AT&T has launched its first GPS asset tracker on its LTE-M network. Besides location tracking, it also packs in sensors for measuring humidity, temperature, light exposure, and impacts and breakages.
The Asset Tracker One (AT1), which works with AT&T’s Fleet Complete mobile app, is suitable for tracking the position and monitoring the condition of goods in a number of sectors, including transportation, agriculture, food services, pharmaceuticals and emergency services.
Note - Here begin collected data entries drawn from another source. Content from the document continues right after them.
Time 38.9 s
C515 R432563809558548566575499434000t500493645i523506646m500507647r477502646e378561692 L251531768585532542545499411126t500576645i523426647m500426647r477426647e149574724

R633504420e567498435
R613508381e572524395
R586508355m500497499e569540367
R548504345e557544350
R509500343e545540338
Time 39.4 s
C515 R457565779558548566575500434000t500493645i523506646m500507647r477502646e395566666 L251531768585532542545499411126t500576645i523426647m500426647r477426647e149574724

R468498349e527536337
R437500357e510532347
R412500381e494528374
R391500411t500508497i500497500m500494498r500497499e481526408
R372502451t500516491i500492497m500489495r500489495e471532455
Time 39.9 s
In particular, it suggested its value to minimise instances of lost or stolen equipment, to alert when high-value tools are left behind or dislodged, to reveal the integrity of cargo in transit, and to automate agricultural activities such as irrigation with environmental changes.
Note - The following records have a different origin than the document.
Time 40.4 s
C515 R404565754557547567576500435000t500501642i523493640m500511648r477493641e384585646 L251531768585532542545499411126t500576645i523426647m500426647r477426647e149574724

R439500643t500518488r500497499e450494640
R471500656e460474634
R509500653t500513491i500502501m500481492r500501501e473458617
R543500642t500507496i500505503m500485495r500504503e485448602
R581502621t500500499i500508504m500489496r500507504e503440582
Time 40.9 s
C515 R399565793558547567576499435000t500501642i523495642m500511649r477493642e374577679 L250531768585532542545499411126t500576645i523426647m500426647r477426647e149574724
AT&T noted LTE-M is designed for devices that require low-cost, extended battery life, coverage underground and indoors, and high security. The AT1 features two lithium AA batteries that will last up to five years with “once-a-day use”, said AT&T.
The device fits in the palm of a hand, and can be fixed to assets with screws, ties or tape.
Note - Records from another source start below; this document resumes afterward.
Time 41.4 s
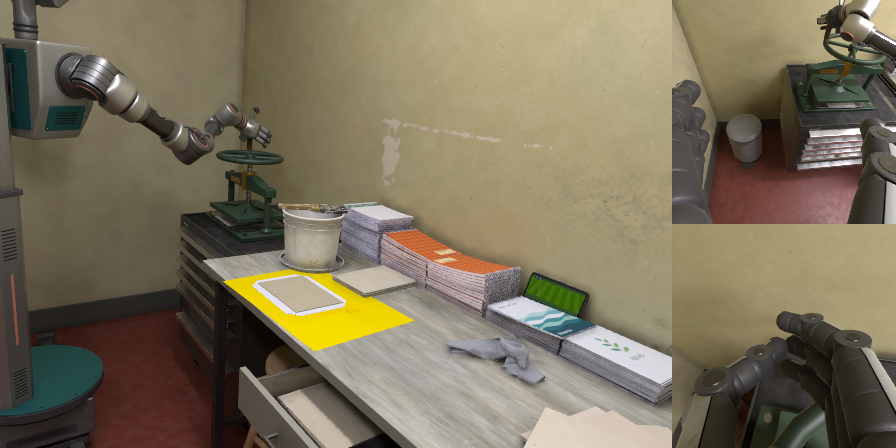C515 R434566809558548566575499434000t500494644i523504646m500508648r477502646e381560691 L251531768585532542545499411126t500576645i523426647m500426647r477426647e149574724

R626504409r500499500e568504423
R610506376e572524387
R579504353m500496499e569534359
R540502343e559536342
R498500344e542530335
Mobeen Khan, associate vice president for IoT solutions at AT&T, said: “The AT1 is our first tracker designed for the AT&T LTE-M network. It brings the network’s benefits like low cost and longer battery life to a wide range of businesses. It will help our customers save time and money and be more efficient.”
Michigan-based shipping and logistics company TQT is using AT1 to track trailers. Ismar Jakupovic, its safety director, commented: “We never did this before because of the high cost. We had to call the driver and ask. Now we just use the mobile app and we always know where they are.”
AT1 is available in the US as an add-on to AT&T’s Fleet Complete platform, or as a stand-alone product for $8 per month. It’s available from both direct and indirect retail channels.
AT&T wants to go after the broad industrial IoT market with an expanded connectivity portfolio. Its burgeoning LTE-M network, expanding fast, and its forthcoming narrowband-IoT (NB-IoT) network, rolling out in the US and Mexico in 2019, will assist enterprises and city functions, including disaster relief.
“We’re just getting started on unlocking the promise of the industrial internet of things for manufacturing, energy, utility, oil and gas, transportation and other industries,” Shiraz Hasan, vice president of IoT solutions at AT&T, told Enterprise IoT Insights in July.